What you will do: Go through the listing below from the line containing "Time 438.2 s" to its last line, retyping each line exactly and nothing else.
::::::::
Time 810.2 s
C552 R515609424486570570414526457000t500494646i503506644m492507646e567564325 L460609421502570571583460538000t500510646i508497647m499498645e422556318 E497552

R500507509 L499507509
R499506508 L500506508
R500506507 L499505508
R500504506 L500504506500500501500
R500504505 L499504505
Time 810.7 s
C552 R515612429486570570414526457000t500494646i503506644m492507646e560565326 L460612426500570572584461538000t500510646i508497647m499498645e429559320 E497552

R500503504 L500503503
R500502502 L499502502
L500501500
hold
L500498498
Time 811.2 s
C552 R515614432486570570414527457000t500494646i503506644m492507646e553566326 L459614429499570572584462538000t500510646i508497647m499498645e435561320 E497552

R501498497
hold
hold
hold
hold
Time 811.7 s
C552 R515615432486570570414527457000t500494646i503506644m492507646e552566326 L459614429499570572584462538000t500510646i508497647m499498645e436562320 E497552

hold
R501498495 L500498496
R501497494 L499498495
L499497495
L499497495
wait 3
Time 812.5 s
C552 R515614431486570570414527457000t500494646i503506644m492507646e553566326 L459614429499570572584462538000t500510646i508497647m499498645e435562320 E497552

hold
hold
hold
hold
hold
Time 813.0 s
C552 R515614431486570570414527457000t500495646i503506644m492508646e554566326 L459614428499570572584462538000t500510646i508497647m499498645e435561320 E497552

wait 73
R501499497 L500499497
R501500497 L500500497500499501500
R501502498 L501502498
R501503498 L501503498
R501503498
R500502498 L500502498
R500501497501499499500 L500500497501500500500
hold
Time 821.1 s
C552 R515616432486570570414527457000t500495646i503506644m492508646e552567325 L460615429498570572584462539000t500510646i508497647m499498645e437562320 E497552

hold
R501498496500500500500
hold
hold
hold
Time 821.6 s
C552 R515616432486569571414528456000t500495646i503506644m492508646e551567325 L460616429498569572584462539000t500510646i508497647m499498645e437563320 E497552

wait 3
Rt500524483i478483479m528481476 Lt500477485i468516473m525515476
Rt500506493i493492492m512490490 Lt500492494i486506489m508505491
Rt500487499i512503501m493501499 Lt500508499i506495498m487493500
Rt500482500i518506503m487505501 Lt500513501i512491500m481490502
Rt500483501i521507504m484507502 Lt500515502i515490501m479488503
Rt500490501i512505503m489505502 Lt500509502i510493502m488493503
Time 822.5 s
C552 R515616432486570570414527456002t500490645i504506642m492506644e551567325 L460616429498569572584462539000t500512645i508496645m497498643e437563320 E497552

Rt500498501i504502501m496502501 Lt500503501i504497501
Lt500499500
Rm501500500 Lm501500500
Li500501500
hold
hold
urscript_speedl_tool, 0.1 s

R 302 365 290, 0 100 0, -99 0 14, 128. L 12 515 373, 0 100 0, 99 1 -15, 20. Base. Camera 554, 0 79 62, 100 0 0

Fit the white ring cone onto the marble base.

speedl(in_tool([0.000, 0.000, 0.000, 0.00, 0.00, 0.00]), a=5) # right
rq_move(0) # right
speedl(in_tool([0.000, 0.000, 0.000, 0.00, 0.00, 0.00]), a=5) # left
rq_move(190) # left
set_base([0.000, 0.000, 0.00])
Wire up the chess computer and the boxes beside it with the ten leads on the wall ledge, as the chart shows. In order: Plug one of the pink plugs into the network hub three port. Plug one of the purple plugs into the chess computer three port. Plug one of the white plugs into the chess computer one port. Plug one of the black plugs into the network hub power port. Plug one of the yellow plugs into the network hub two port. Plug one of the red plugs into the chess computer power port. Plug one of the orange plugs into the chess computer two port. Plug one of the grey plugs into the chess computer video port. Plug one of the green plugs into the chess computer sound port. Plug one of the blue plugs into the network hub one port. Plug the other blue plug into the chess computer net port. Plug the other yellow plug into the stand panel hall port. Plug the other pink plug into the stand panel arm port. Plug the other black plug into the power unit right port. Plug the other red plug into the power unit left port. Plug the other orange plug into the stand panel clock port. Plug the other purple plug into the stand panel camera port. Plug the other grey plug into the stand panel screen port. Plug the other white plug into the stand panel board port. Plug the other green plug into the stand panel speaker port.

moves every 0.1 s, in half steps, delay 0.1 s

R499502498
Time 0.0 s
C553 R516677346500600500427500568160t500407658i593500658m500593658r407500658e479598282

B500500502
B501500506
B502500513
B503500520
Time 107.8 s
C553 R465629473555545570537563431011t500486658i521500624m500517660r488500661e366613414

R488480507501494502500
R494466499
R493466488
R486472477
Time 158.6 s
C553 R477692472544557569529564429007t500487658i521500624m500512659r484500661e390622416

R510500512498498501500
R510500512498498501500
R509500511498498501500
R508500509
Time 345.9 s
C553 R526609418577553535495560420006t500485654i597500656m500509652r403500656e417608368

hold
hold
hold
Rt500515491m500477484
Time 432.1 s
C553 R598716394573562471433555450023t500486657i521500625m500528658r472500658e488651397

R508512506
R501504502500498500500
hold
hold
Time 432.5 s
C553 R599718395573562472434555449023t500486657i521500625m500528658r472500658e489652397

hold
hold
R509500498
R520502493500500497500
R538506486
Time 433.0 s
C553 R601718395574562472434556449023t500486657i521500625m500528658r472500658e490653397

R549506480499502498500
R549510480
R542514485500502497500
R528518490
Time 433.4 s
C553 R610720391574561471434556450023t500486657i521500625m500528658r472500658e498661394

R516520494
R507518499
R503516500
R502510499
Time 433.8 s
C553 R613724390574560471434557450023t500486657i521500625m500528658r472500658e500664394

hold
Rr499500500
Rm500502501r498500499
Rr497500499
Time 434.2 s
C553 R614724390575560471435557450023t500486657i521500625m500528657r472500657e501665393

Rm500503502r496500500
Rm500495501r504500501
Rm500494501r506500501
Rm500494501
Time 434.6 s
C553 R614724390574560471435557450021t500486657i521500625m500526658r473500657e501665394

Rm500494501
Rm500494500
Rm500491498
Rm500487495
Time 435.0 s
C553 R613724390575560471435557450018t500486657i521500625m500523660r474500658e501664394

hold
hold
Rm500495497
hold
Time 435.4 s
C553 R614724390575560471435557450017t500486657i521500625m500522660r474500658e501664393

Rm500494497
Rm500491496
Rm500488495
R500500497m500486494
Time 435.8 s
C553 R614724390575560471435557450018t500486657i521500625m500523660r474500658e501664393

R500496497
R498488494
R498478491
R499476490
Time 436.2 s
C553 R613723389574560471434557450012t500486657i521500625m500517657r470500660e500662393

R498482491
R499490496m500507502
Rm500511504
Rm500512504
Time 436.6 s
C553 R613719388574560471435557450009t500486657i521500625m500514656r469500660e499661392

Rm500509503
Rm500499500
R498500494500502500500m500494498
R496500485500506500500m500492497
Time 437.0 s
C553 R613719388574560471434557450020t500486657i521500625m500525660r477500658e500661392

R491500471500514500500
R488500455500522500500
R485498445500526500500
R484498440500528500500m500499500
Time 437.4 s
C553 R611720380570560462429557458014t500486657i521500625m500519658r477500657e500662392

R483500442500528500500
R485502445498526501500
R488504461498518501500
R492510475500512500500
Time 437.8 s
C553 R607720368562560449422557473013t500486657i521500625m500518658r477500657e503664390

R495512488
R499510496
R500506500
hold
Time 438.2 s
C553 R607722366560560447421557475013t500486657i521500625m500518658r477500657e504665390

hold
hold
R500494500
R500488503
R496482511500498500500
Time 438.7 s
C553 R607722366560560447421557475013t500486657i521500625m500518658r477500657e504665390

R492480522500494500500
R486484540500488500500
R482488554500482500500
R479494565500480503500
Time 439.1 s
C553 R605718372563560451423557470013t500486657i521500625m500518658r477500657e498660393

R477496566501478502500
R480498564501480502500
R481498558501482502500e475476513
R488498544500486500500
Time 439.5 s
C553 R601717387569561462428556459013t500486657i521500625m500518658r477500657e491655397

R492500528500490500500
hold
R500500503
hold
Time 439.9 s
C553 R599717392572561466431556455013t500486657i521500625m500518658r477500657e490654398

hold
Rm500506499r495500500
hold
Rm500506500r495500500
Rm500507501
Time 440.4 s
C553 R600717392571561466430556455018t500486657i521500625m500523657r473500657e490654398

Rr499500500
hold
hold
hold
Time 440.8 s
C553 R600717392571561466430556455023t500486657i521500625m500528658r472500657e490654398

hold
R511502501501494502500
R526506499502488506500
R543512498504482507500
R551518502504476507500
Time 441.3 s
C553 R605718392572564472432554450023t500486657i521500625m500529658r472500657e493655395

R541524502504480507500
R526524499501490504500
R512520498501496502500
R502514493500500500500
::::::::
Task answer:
Time 438.2 s
C553 R607722366560560447421557475013t500486657i521500625m500518658r477500657e504665390

hold
hold
R500494500
R500488503
R496482511500498500500
Time 438.7 s
C553 R607722366560560447421557475013t500486657i521500625m500518658r477500657e504665390

R492480522500494500500
R486484540500488500500
R482488554500482500500
R479494565500480503500
Time 439.1 s
C553 R605718372563560451423557470013t500486657i521500625m500518658r477500657e498660393

R477496566501478502500
R480498564501480502500
R481498558501482502500e475476513
R488498544500486500500
Time 439.5 s
C553 R601717387569561462428556459013t500486657i521500625m500518658r477500657e491655397

R492500528500490500500
hold
R500500503
hold
Time 439.9 s
C553 R599717392572561466431556455013t500486657i521500625m500518658r477500657e490654398

hold
Rm500506499r495500500
hold
Rm500506500r495500500
Rm500507501
Time 440.4 s
C553 R600717392571561466430556455018t500486657i521500625m500523657r473500657e490654398

Rr499500500
hold
hold
hold
Time 440.8 s
C553 R600717392571561466430556455023t500486657i521500625m500528658r472500657e490654398

hold
R511502501501494502500
R526506499502488506500
R543512498504482507500
R551518502504476507500
Time 441.3 s
C553 R605718392572564472432554450023t500486657i521500625m500529658r472500657e493655395

R541524502504480507500
R526524499501490504500
R512520498501496502500
R502514493500500500500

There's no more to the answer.